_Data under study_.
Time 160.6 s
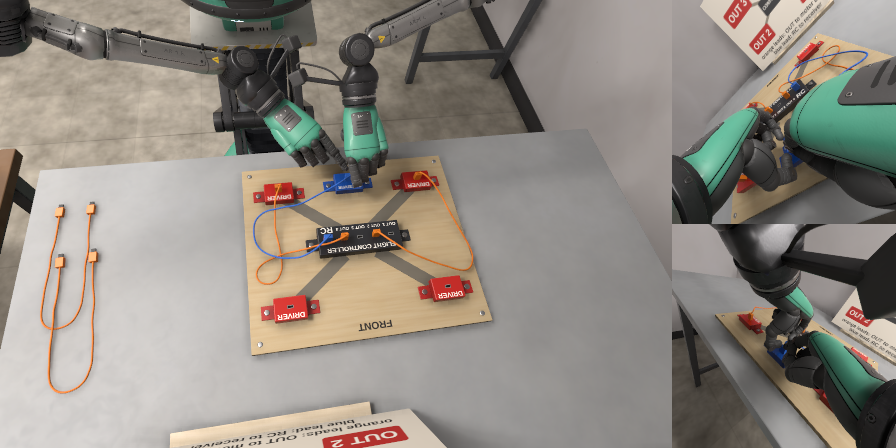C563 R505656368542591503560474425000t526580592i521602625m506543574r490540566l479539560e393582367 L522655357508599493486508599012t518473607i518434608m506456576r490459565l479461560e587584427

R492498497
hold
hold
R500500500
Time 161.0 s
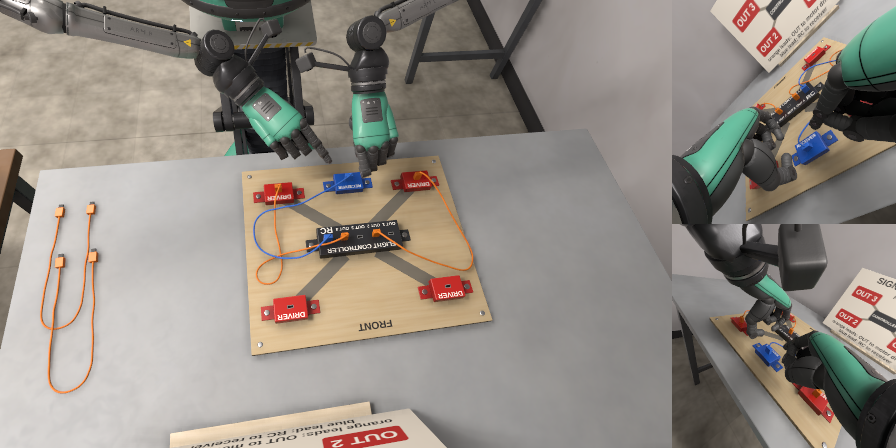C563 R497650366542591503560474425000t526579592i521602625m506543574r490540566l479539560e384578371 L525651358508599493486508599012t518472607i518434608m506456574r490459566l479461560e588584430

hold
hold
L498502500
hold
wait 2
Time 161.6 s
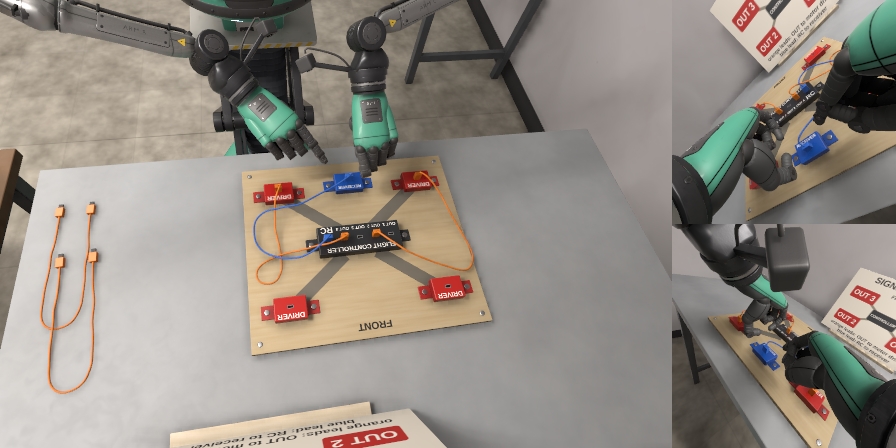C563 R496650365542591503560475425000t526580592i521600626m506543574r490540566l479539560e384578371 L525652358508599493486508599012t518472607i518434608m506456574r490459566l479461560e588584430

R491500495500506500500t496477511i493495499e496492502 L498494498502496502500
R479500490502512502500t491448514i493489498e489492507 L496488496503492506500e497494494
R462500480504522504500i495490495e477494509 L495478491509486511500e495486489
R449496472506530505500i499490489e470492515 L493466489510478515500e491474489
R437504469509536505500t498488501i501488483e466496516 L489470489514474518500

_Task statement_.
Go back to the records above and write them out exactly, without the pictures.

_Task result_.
Time 160.6 s
C563 R505656368542591503560474425000t526580592i521602625m506543574r490540566l479539560e393582367 L522655357508599493486508599012t518473607i518434608m506456576r490459565l479461560e587584427

R492498497
hold
hold
R500500500
Time 161.0 s
C563 R497650366542591503560474425000t526579592i521602625m506543574r490540566l479539560e384578371 L525651358508599493486508599012t518472607i518434608m506456574r490459566l479461560e588584430

hold
hold
L498502500
hold
wait 2
Time 161.6 s
C563 R496650365542591503560475425000t526580592i521600626m506543574r490540566l479539560e384578371 L525652358508599493486508599012t518472607i518434608m506456574r490459566l479461560e588584430

R491500495500506500500t496477511i493495499e496492502 L498494498502496502500
R479500490502512502500t491448514i493489498e489492507 L496488496503492506500e497494494
R462500480504522504500i495490495e477494509 L495478491509486511500e495486489
R449496472506530505500i499490489e470492515 L493466489510478515500e491474489
R437504469509536505500t498488501i501488483e466496516 L489470489514474518500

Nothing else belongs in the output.